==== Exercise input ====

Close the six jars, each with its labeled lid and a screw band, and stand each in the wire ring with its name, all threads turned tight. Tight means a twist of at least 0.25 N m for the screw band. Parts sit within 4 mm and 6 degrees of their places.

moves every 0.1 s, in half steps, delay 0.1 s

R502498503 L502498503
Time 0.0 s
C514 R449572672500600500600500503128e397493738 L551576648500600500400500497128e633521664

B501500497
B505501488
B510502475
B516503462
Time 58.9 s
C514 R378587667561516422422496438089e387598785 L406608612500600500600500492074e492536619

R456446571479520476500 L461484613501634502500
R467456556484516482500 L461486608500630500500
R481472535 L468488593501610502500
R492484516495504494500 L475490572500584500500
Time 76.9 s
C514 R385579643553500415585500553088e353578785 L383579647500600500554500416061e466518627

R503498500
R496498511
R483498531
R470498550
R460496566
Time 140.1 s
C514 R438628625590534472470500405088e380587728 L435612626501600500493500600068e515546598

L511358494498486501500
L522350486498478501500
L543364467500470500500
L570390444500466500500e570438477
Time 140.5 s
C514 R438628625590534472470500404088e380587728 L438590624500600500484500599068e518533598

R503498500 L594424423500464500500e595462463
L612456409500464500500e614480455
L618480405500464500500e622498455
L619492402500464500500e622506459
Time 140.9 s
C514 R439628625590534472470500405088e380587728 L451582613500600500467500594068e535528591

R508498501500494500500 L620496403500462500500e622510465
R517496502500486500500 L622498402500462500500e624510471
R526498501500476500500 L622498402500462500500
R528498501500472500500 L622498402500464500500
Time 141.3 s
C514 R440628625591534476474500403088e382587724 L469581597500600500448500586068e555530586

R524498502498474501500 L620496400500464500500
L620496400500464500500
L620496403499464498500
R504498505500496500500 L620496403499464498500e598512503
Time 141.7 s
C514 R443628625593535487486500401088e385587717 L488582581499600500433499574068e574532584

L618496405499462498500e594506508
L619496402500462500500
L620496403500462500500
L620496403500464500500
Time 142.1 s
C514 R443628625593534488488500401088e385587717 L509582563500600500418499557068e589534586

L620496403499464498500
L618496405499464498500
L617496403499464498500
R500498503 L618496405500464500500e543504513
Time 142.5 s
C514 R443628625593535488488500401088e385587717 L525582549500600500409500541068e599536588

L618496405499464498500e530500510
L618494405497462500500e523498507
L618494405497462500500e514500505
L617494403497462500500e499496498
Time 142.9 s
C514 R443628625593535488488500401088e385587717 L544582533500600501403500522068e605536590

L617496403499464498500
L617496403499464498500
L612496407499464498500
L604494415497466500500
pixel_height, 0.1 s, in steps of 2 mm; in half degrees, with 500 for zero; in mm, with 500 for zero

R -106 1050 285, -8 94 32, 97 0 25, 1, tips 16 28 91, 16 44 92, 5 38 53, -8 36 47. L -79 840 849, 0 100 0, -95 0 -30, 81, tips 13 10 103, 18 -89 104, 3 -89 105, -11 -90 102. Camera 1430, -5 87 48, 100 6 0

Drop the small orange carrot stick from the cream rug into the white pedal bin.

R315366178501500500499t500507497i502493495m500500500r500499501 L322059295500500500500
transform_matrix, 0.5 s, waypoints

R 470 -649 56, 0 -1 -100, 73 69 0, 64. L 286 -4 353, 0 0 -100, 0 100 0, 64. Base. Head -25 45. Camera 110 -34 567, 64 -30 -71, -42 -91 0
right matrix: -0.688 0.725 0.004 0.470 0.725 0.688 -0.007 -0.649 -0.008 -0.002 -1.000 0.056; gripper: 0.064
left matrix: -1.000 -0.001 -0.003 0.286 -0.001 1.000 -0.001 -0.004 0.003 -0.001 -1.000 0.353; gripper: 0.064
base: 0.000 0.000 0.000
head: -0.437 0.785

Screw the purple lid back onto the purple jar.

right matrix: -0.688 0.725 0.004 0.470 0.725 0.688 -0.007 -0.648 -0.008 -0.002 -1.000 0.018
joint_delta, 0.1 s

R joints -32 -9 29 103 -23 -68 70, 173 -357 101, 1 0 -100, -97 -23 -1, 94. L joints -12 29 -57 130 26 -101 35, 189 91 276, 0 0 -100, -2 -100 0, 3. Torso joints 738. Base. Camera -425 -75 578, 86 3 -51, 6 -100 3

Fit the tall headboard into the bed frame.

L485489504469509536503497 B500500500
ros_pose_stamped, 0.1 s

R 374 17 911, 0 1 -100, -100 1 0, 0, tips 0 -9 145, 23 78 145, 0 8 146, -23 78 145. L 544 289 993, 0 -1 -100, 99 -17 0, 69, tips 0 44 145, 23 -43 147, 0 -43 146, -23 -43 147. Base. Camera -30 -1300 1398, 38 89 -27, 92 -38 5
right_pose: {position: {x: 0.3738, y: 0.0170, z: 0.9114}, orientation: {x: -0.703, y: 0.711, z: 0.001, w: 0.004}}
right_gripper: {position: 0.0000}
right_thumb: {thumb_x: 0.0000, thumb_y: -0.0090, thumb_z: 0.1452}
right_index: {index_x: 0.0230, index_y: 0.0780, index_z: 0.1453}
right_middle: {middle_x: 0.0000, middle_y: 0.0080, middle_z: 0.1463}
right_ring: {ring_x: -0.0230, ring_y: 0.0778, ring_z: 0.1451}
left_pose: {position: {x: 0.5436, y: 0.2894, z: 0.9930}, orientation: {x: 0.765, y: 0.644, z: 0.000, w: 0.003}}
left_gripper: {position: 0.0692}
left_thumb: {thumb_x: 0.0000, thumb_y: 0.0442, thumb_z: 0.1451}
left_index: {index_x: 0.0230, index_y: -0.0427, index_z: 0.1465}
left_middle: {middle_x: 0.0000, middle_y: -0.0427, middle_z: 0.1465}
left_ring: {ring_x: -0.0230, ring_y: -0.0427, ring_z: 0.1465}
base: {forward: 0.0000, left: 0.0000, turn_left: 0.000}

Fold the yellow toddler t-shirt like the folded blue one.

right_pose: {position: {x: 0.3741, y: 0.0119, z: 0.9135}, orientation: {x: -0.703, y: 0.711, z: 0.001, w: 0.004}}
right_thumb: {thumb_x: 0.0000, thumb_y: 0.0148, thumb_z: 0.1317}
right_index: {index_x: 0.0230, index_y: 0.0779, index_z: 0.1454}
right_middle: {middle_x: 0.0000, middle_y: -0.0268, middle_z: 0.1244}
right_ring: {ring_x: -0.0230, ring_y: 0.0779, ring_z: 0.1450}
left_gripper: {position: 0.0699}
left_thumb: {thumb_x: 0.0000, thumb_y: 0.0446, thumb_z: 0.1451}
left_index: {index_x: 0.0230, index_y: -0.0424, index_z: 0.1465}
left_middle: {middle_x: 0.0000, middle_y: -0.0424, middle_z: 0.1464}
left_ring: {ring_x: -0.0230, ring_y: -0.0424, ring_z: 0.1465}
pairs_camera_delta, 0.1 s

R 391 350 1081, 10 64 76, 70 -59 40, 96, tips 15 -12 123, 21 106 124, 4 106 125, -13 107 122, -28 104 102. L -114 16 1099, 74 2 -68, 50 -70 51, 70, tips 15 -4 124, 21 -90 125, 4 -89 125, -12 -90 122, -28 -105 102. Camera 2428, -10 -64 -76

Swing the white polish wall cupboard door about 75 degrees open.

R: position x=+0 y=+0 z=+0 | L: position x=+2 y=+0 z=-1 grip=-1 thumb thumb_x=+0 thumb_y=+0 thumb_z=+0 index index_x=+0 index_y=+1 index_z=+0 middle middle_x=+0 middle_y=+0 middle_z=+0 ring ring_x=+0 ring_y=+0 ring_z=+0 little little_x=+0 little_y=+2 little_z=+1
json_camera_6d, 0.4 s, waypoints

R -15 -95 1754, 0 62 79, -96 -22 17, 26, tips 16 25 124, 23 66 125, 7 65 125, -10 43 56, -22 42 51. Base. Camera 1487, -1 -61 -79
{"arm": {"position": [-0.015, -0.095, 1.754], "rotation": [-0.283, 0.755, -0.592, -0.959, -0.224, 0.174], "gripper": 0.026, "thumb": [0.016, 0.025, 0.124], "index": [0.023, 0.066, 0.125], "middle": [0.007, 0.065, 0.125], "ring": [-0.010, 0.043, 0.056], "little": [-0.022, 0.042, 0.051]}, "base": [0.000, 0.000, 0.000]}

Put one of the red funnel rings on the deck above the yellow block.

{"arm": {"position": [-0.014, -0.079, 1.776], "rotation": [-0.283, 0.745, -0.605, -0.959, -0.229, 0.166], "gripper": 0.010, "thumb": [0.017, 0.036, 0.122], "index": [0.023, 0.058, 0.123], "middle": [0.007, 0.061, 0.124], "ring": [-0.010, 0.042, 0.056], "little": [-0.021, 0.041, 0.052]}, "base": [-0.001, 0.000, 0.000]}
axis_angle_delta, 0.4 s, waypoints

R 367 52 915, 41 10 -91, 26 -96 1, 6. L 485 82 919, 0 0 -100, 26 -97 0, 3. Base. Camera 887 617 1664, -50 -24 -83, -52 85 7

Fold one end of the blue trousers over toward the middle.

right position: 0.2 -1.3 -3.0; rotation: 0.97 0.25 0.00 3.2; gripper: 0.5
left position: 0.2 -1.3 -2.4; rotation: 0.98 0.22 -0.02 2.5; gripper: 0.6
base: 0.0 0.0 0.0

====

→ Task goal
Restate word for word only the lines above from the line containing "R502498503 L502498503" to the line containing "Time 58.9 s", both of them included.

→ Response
R502498503 L502498503
Time 0.0 s
C514 R449572672500600500600500503128e397493738 L551576648500600500400500497128e633521664

B501500497
B505501488
B510502475
B516503462
Time 58.9 s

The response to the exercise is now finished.